Metadata-Version: 2.1
Name: metr-cli
Version: 0.0.2
Summary: A CLI interface for the METR task standard
Home-page: https://pypi.org/project/metr-cli
License: MIT
Author: Gatlen Culp
Author-email: GatlenCulp@gmail.com
Requires-Python: >=3.10,<4.0
Classifier: Development Status :: 1 - Planning
Classifier: License :: OSI Approved :: MIT License
Classifier: Natural Language :: English
Classifier: Operating System :: OS Independent
Classifier: Programming Language :: Python
Classifier: Programming Language :: Python :: 3
Classifier: Programming Language :: Python :: 3.10
Classifier: Programming Language :: Python :: 3.11
Classifier: Programming Language :: Python :: 3.12
Requires-Dist: click
Requires-Dist: cookiecutter
Requires-Dist: minilog
Requires-Dist: pydantic
Requires-Dist: rich
Project-URL: Documentation, https://metr-cli.readthedocs.io
Project-URL: Repository, https://github.com/GatlenCulp/metr_cli
Description-Content-Type: text/markdown

# METR CLI

## Overview

METR_CLI is a command line interface for easily creating, developing, and submitting tasks made with the [METR Task Standard](https://github.com/METR/task-standard).

Additionally, this project contains Python packages and utilities for developing METR tasks with Python. (Eventually, these will be separated into their own python pacakge)

**Background**

[METR](https://metr.org/) is an organization studying on the science of evaluating the capabilities and tendencies of state-of-the-art AI models.

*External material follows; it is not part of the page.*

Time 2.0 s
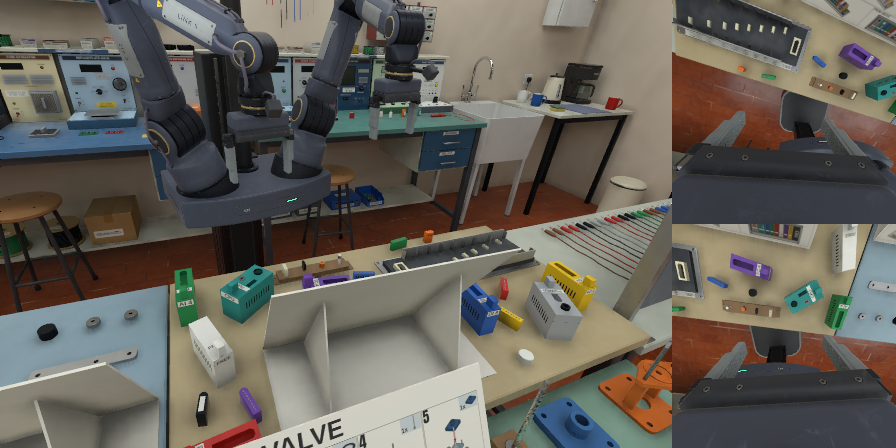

The goal of the [METR Task Standard](https://github.com/METR/task-standard) is to define a common format for such tasks, so that everyone can evaluate their agents on tasks developed by other parties, rather than just their own. Making and validating informative tasks is a large amount of work, so de-duplicating efforts is important for the overall evals ecosystem. More info [here](https://github.com/METR/task-standard).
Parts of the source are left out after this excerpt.